Eroldu, sözlerine Ocak-Nisan döneminde hem üretim hem de ihracat tarafındaki azalmaya rağmen, sanayinin döviz bazında bir kayıp yaşamadığını vurgulayarak başladı.

Üretimdeki maliyet artışlarının ihracat rakamlarına yansıdığını belirten Eroldu, “Yaşadığımız hammadde kaynaklı maliyet artışlarını ihracata yansıttık. Bu yüzden döviz bazında ihracat tutarında bir düşüş olmadı. Nisan sonunda dünyadaki sıkıntılara göre iyi sonuçlar elde ettik, önümüzdeki dönemde sanayideki üretim ve ihracatın daha iyi olacağını öngörüyoruz” dedi.

‘ÇİP KRİZİ ÜRETİMDE 200 BİN ADETLİK KAYIP YARATTI’

Sanayideki en büyük sorunlardan birinin fabrikalardaki kapasite kullanım oranları olduğunu aktaran Eroldu, “Kamyon tarafında kapasite kullanım oranı yüzde 90’larda, sanayi ortalamasında ise bu oran yüzde 64 seviyesinde. Düşük kapasite ile çalışmanın yarattığı maliyetleri yönetmek durumunda kalıyoruz” diye konuştu.

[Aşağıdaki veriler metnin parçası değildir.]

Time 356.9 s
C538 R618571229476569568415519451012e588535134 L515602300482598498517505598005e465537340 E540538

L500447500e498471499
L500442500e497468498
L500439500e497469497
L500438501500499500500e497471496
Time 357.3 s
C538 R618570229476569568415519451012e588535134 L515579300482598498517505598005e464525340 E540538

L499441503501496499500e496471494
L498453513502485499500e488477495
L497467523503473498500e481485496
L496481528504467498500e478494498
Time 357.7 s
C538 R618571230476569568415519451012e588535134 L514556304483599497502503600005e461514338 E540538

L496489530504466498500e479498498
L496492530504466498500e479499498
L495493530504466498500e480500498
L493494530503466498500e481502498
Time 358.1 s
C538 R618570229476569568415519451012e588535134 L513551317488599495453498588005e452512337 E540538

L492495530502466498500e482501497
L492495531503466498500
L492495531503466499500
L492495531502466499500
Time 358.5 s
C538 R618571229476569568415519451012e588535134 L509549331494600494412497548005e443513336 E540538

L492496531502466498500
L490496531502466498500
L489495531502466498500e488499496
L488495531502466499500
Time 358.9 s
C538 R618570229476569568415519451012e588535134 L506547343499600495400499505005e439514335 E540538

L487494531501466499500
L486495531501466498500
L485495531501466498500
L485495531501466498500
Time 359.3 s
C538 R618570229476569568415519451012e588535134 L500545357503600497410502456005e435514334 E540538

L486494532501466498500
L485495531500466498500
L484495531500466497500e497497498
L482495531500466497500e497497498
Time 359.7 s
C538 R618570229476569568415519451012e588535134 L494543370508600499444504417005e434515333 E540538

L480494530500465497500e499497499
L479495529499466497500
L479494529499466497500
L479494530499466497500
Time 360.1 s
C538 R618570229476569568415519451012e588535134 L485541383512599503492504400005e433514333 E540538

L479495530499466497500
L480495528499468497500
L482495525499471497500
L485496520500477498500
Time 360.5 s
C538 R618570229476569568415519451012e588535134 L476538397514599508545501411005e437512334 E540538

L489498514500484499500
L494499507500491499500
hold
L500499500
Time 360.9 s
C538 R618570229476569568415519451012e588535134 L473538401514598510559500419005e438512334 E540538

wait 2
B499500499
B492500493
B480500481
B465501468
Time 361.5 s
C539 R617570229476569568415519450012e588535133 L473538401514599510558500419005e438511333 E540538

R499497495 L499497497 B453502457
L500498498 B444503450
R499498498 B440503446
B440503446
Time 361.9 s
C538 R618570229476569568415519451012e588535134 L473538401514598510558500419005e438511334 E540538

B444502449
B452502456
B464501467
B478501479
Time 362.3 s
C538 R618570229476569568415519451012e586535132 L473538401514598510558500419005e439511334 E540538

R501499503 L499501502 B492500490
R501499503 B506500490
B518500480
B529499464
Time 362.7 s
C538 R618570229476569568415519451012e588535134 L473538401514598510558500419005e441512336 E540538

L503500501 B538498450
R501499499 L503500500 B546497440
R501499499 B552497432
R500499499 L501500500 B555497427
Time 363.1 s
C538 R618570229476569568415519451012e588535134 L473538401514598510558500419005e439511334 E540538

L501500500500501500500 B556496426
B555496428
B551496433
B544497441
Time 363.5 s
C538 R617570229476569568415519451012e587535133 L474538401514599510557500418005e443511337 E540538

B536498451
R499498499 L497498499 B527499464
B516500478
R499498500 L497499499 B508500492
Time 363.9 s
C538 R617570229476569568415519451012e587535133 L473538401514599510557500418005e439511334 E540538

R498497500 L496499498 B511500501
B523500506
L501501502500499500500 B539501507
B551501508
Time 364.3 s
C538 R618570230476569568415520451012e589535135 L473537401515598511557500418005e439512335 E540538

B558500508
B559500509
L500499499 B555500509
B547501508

Dünya otomotiv endüstrisinde devam eden çip krizi haricinde, jeopolitik belirsizlikler, tedarik ve kablo krizi gibi yeni sorunların da üretimi olumsuz etkilediğini vurgulayan Eroldu, “Çip krizi sebebiyle 2021 yılında dünyada 10 milyon adet civarında bir üretim kayıp yaşandı. Yılın ilk çeyreğine baktığımız zamansa 2 milyon adetlik bir kayıp yaşandığı görülüyor. Çip krizi yüzünden Türkiye’de ilk çeyrekte 200 bin adetlik üretim kaybı olduğunu tahmin ediyorum. 2023 sonuna kadar çip krizinin etkisini azaltmasını bekliyoruz” ifadelerini kullandı.

‘KURLARIN YÜKSELMESİ İHRACATI ARTIRMIYOR’

OSD Başkanı Cengiz Eroldu, enflasyonun sanayideki üretim üzerindeki etkilerine de değindi.

Üretici enflasyonunun yüzde 120 artarken, kur sepetinin yüzde 80 arttığına işaret eden Eroldu, “Girdi maliyetlerinde, ağırlıklı olarak da enerji, hammadde ve malzemede ciddi artışlar var. Doğalgazda Ocak 2020-Nisan 2022 döneminde TL cinsinden yüzde 636, euro cinsinden yüzde 198’lik bir artış var. Keza elektrikte de yine TL cinsinden yüzde 482, euro cinsinden ise yüzde 140’lık artış var. Bugün Türkiye’de üretici enflasyonu yüzde 120 arttı, ama döviz sepetimiz 80 arttı. Buna hammaddedeki yüzde 100 artışı da koyduğunuz zaman, ihracatta bir rekabet kaybına yol açıyor. Bu açıdan ihracat yapmak çok kolay değil. Yani sokaktaki insan, ‘kurlar artıyor, ihracat da artacak diyebilir’ ama gerçek öyle değil” dedi.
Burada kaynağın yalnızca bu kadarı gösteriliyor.